Хейнал подчеркивает важность «аналитического переживания», то есть целостного аффективного опыта, наряду с чисто интеллектуальным инсайтом, и называет его «коперниковским переворотом» в современном психоанализе, основным действующим фактором и ценностью. Такое смещение приоритета от инсайта к «аналитическому переживанию» приводит к изменениям в аналитической технике.

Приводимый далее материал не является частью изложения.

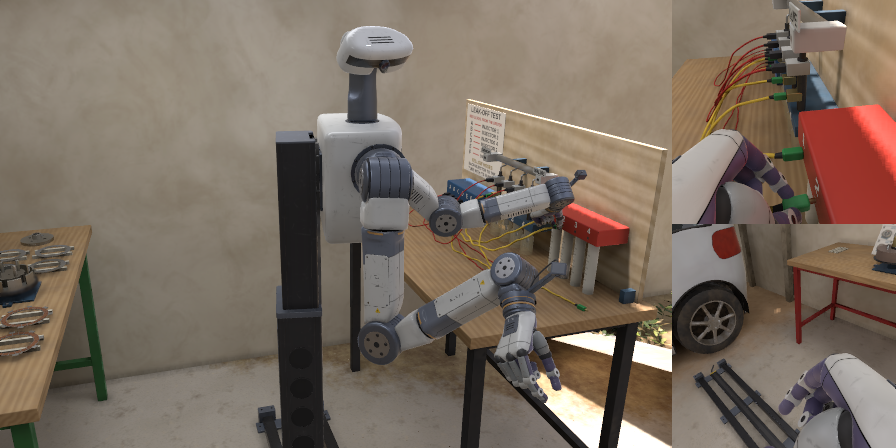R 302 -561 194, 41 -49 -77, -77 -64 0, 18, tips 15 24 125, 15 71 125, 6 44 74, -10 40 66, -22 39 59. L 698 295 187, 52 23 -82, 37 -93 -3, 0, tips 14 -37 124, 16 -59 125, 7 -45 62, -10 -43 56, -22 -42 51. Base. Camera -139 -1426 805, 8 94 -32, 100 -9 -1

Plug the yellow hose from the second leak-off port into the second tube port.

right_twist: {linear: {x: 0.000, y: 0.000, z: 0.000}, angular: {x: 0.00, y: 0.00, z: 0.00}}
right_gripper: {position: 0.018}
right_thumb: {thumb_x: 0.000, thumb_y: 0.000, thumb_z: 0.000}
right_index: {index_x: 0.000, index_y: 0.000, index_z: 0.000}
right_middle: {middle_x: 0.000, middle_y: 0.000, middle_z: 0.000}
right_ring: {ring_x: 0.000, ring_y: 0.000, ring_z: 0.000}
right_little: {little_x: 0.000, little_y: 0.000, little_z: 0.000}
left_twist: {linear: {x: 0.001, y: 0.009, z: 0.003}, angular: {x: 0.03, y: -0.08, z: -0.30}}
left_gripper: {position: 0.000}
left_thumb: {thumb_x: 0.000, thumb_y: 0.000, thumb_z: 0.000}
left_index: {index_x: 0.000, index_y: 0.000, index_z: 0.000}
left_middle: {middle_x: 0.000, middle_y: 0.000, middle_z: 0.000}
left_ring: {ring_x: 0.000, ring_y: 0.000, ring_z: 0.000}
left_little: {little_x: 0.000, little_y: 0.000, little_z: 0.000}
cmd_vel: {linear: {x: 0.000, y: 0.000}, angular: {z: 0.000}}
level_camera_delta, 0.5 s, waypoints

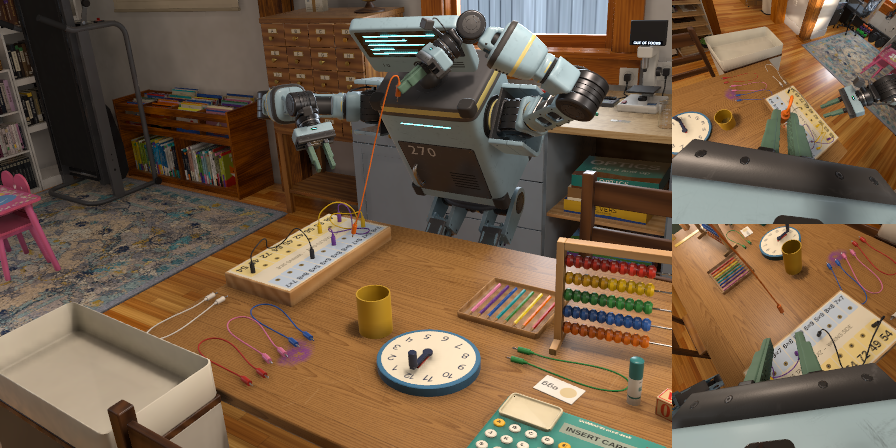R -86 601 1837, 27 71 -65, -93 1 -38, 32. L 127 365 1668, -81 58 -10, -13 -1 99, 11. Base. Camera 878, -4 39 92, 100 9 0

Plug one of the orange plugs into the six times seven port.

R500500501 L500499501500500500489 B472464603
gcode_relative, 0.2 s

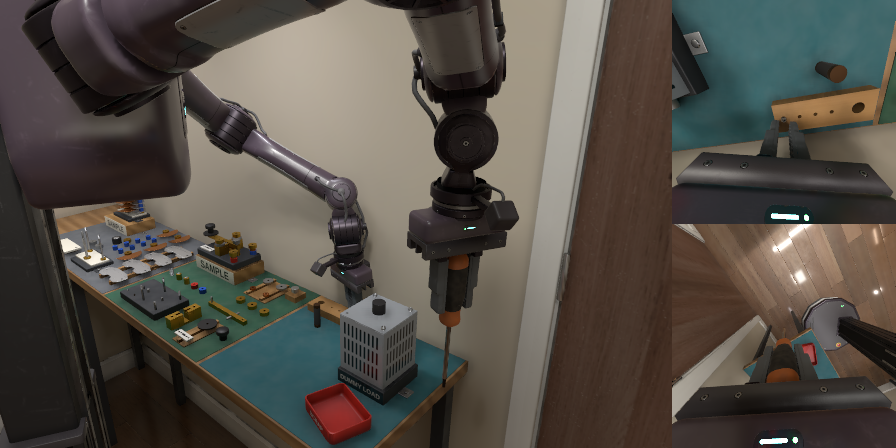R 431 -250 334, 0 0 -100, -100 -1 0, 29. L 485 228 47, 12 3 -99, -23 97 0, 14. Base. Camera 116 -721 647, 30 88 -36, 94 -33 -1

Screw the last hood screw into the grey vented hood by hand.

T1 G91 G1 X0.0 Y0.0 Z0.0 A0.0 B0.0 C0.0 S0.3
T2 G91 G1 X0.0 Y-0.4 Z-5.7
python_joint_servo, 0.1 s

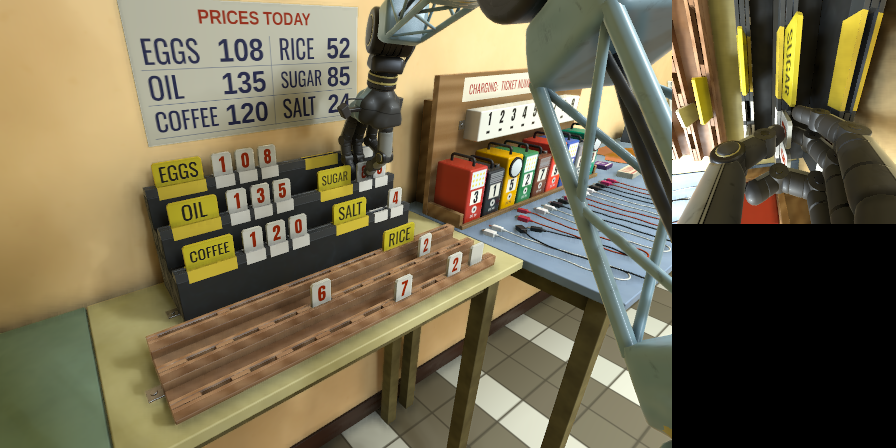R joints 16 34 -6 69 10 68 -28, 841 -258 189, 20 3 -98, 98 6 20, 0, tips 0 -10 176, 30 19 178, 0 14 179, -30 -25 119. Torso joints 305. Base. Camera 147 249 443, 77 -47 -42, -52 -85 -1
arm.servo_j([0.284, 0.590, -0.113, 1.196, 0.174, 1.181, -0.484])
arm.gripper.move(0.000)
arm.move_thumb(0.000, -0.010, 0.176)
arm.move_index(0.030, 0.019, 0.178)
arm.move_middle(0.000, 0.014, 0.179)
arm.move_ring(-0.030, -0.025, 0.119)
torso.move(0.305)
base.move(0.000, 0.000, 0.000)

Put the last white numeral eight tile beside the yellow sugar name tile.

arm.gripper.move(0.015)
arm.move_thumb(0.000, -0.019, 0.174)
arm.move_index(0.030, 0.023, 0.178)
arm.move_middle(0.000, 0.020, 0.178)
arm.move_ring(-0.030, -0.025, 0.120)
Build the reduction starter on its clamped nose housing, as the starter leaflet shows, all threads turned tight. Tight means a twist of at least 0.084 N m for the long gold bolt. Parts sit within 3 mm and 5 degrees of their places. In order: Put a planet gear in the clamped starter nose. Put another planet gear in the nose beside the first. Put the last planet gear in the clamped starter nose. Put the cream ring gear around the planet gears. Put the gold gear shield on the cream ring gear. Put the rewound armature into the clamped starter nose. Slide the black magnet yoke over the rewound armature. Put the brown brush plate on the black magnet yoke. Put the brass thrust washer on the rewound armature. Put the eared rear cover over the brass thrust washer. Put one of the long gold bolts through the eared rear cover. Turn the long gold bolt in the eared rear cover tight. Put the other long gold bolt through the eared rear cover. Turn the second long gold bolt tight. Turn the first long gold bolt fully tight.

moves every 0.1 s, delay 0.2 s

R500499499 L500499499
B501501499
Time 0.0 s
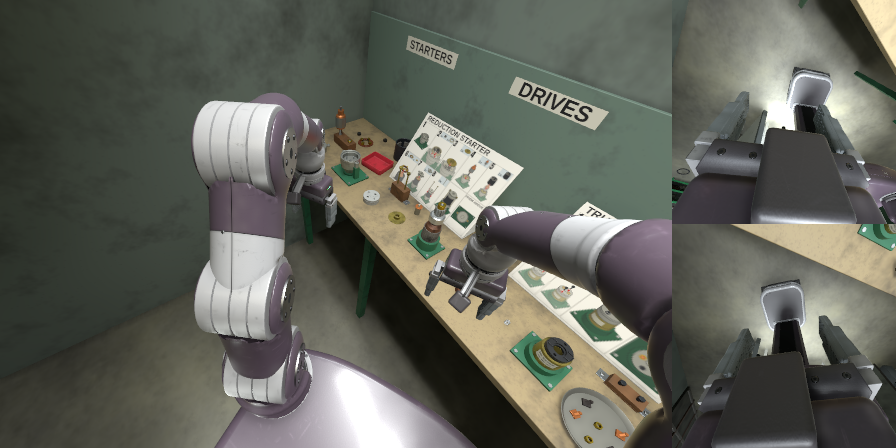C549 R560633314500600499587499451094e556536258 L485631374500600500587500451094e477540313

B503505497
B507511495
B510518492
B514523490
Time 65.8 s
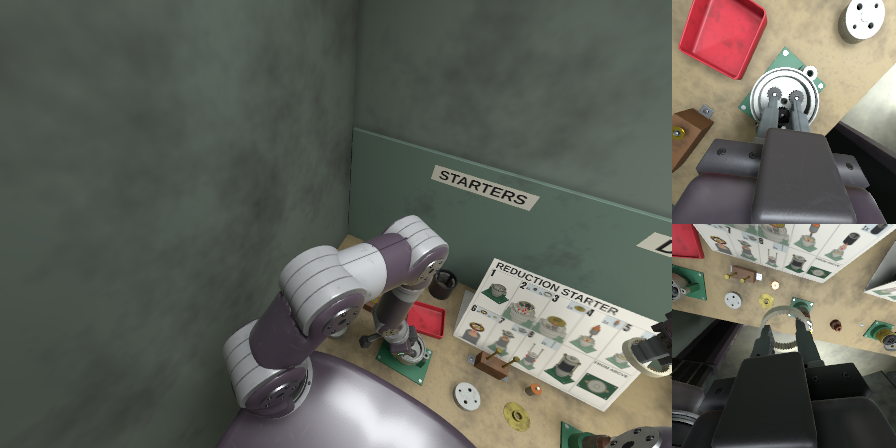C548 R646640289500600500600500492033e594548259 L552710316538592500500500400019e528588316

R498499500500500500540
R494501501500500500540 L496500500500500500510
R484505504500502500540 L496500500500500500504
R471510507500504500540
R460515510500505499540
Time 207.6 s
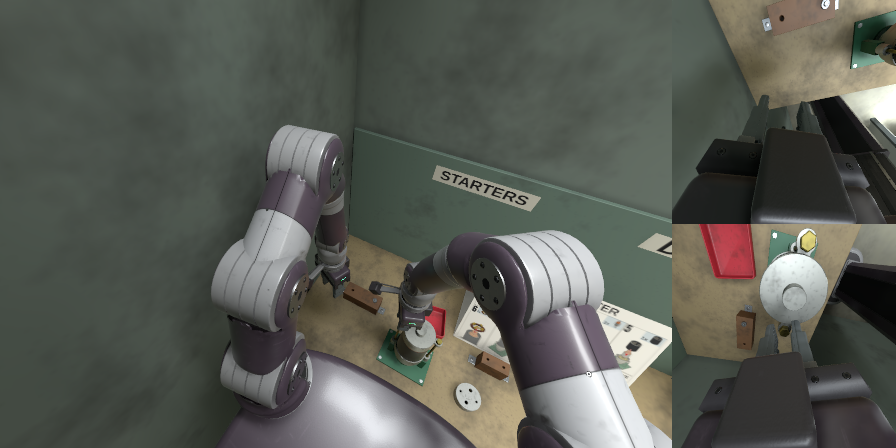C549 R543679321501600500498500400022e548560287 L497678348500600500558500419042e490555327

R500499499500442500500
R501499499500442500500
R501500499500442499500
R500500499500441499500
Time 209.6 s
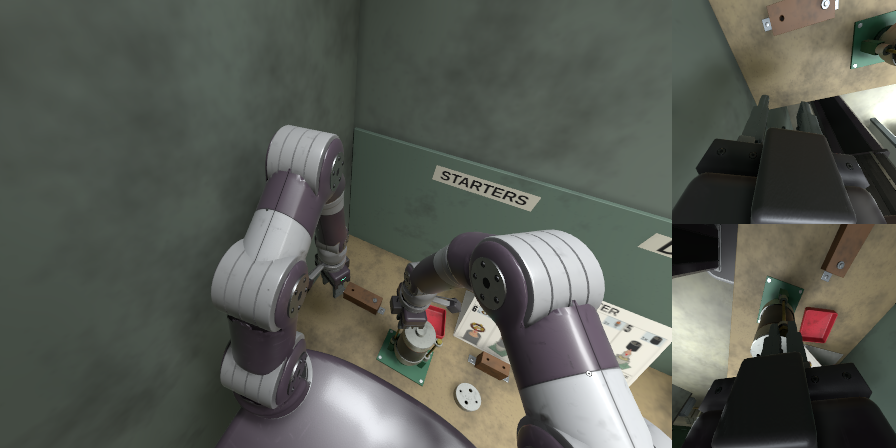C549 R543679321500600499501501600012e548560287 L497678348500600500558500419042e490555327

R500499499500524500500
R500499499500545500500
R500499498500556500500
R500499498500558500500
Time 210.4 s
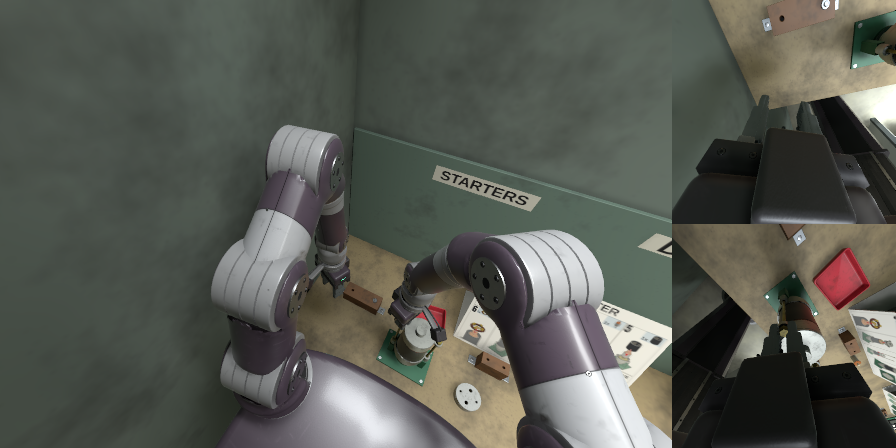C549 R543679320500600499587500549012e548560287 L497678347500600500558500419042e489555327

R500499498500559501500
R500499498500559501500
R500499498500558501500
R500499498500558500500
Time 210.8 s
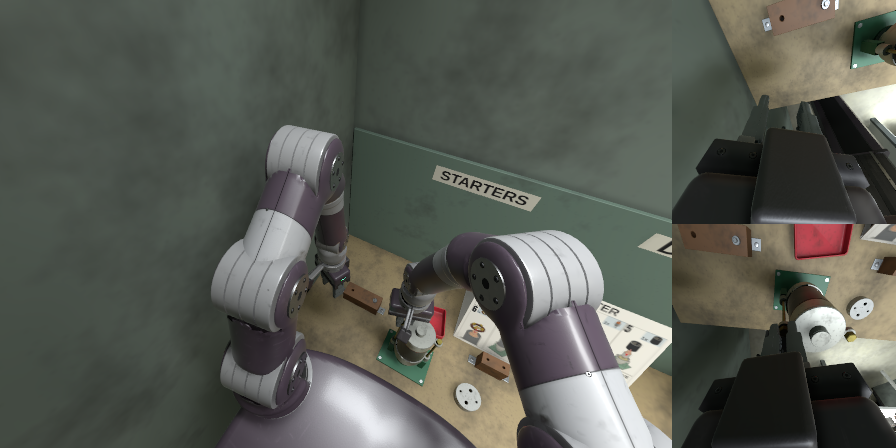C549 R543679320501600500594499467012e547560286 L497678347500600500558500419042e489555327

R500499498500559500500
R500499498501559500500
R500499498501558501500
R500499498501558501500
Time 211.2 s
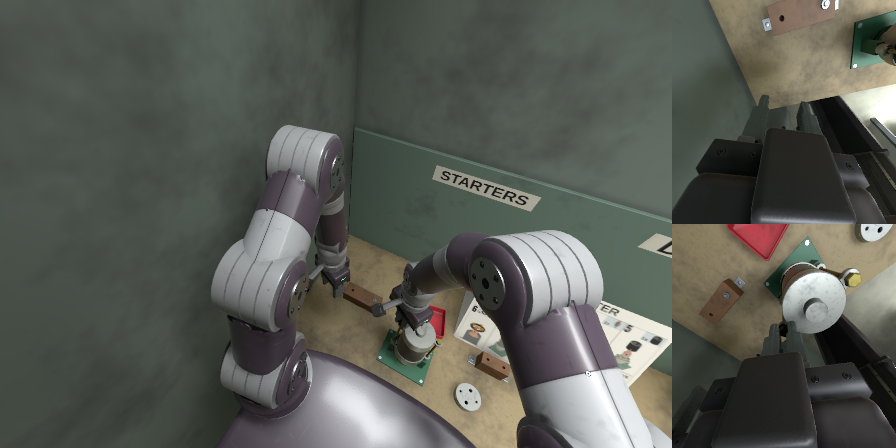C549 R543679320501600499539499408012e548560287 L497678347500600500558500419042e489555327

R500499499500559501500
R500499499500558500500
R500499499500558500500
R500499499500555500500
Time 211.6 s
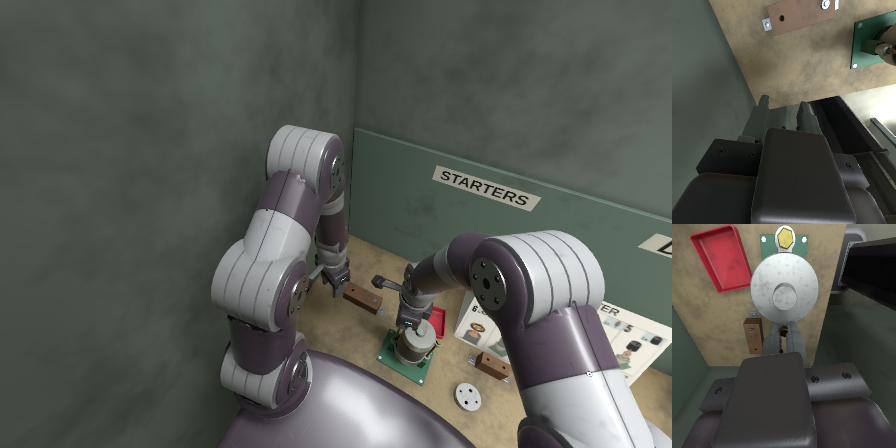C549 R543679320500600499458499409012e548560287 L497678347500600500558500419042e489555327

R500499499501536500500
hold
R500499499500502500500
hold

Такие ценности психоанализа, как интеллектуальный инсайт о внутренней истине, непосредственное восприятие реальности и эмоциональный опыт терапевтических отношений, наряду с интерпретирующей активностью и работой над аналитическими отношениями, являются взаимосвязанными краеугольными камнями психоаналитической техники. Их называют «отцовской» и «материнской» техниками соответственно (Mertens, 1993). Мы уже касались абстиненции в контексте темы обнаружения и/или создания смысла. Верное дозирование этих двух элементов обеспечивает особую действенность психоанализа и «терапевтического искусства» в целом. Хотя аналитическая терапия опирается на взаимосвязь и диалектический взаимообмен обоих элементов аналитической техники, их пропорция изменяется в зависимости от «глубины» нарушений пациента. При «структурном дефиците Я» или при ранних нарциссических нарушениях требуется больше эмпатического «холдинга», в то время как при «более структурированных» расстройствах – конфликтах влечений – должен быть сделан акцент на конфронтации пациента с его сопротивлением и переносом, которая нацелена на понимание. По сравнению с тем временем, когда создавался психоанализ, шизоидность нашего общества возросла, и это означает, что психотерапевт все чаще работает с ранними – нарциссическими и пограничными – расстройствами личности. Поэтому в психоанализе «новый эмоциональный опыт» межличностных отношений более ценен, чем интеллектуальный инсайт. Фрейд достаточно рано понял, что нарушения границ и этики, а также недостаточная абстиненция не только выхолащивают его метод, но и являются травмирующими вмешательствами в целостность личности пациента, ведут к почти необратимой утрате его доверия. Фрейдовское правило, согласно которому «лечение должно проводиться абстинентно», и совмещение сексуальных отношений и аналитического процесса недопустимо, сохраняет свою действенность и прописано в основных этических требованиях к помогающим профессионалам. Тем не менее, абстиненция в ее исходном значении «привычной операциональной позиции» (Кремериус) модифицирована присутствием эмоционального опыта, нового для пациента.